Chucking a packet of boerewors in the shopping basket before a braai is almost second nature to South Africans. But if you haven’t been noticing the price increase for this braai favourite recently, chances are you weren’t really buying boerewors. It was just wors. Sausage.
Last week, a senior agricultural economist at FNB Agribusiness, Paul Makube, confirmed that meat prices are stubbornly high – so much so that their collective year-on-year increase of 10.7% drove up overall food inflation in August.
Boerewors lovers would know this is true, but those of us who favour sausage might be totally oblivious. You see, there’s a huge difference between boerewors and sausage. And the meat content of products labelled both “boerewors” and “mince” is actually legally prescribed in Mzansi.
Bennie Nothnagel, a meat specialist for a leading retail chain, tells Food For Mzansi the legal requirements for sausage to be labelled as “boerewors” include a meat content of at least 90%. This leaves only 10% for spices, water and condiments such as vinegar or another local favourite, Worcestershire sauce.
Of the meat content, at least 70% must be lean muscle fibre and the rest fat, but no other tissue like liver or kidney may be in the mix. “These requirements are Gazetted and regulated, and it means boerewors must contain a really high ratio of good quality meat.”
The ratio of beef to pork or lamb will further influence the price of a specific brand of boerewors – with lamb tipping the scales to the more expensive side and pork doing the opposite.
The price of casings
There are many reasons why the price of boerewors have skyrocketed.
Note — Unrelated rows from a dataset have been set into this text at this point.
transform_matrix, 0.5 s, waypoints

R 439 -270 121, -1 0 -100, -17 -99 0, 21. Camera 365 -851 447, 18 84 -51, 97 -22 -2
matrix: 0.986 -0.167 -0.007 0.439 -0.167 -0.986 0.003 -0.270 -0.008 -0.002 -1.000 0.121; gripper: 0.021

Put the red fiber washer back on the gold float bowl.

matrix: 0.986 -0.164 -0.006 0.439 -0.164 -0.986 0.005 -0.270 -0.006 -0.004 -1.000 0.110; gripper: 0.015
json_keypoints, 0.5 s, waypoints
Increased animal feed prices play a huge role, but so does another factor that most people don’t even think about: casings. (For the people at the back of the class, sausage casing, also known as sausage skin or simply casing, is the material that encloses the filling of a sausage.)
Casings have a significant influence on boerewors prices, contributing up to 7% of the shelf price. Interestingly, Nothnagel says, consumers in Gauteng seem to prefer a thicker boerewors, made with pork casings, while shoppers in the Western Cape more readily pick up a thin boerewors made with sheep’s casings.
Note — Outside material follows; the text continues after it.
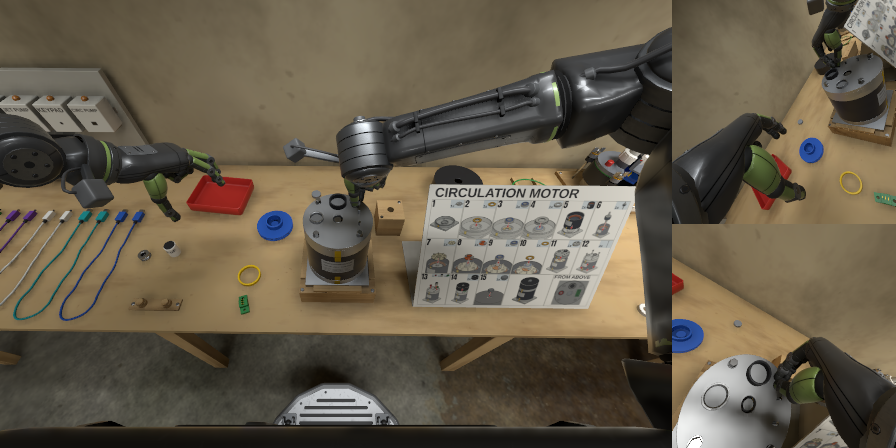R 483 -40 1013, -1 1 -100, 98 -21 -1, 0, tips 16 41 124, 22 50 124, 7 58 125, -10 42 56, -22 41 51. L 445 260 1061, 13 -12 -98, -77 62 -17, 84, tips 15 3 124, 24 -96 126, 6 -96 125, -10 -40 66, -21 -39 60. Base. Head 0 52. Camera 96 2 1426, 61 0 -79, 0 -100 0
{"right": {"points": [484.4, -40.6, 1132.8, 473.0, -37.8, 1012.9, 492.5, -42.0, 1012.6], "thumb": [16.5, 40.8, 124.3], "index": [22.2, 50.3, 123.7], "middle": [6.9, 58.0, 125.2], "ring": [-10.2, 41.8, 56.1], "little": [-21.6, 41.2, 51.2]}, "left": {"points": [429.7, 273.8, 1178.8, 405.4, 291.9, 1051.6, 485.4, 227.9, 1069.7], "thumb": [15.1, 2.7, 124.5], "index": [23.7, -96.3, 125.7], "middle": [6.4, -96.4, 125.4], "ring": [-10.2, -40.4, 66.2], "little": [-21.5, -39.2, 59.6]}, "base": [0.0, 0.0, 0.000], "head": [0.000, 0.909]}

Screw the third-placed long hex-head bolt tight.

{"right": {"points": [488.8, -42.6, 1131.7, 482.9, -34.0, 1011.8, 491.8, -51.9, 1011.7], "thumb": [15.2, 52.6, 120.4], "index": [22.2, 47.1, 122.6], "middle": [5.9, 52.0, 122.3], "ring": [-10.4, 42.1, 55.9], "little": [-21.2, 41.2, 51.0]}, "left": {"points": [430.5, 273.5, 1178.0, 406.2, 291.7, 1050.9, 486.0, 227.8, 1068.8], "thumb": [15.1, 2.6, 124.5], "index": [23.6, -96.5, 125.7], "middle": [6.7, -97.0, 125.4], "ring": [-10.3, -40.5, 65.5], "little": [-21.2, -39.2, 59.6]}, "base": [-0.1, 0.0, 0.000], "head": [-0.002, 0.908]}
And there’s a slight shortage of sheep’s casings… Leading manufacturers furthermore look for good quality casings with a consistent thickness, good length and without visible veins – and pay accordingly.
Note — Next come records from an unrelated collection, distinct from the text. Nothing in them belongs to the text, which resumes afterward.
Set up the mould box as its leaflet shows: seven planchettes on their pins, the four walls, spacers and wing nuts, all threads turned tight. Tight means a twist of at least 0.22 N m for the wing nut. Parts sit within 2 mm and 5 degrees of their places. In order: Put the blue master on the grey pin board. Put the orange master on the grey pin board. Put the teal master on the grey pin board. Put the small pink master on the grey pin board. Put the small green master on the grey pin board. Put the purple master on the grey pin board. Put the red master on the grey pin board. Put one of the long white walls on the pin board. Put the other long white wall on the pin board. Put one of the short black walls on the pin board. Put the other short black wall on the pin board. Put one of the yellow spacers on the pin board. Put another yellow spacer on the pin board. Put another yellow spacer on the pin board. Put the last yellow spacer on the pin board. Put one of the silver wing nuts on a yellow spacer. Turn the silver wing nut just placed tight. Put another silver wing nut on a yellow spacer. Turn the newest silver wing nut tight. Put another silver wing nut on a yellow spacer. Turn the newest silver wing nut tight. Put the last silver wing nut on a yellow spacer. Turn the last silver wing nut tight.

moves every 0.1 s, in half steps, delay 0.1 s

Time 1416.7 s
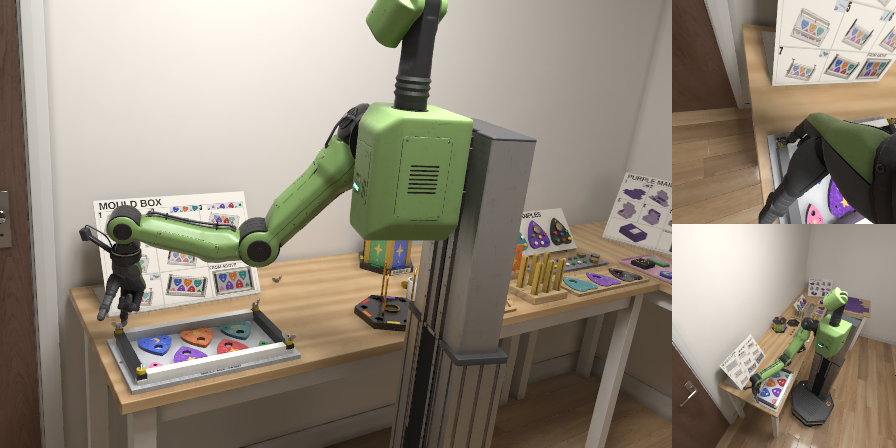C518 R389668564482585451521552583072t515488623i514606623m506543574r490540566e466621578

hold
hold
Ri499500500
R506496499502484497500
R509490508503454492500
Adding the cost of maintaining mincing and hydraulic stuffing equipment, more intensive labour, and VAT, further explains the price. “Good quality boerewors isn’t cheap,” says Nothnagel.
3 top tips for Food For Mzansi readers
Avoid buying at the end of the month: Nothnagel says meat prices fluctuate so much, that meat is more expensive when demand is high, even when it’s simply the week after pay day. Shopping for meat in the middle of the month could save you some money.
Buy and freeze for Christmas: If you can afford it, start stocking up on festive-season meat now as prices are expected to rise even more towards the end of the year.
If it doesn’t say “boerewors”, it’s not: If you want bang for your buck, it may be worth buying true boerewors after all. Even if a well-known prefix like “Grabouw”, “Rooikrans”, “Oukrans” or something similar is used, if the label only says “wors” and doesn’t expressly state the word “boerewors”, the meat content is allowed to dip to 75%, leaving room for fillers like soya.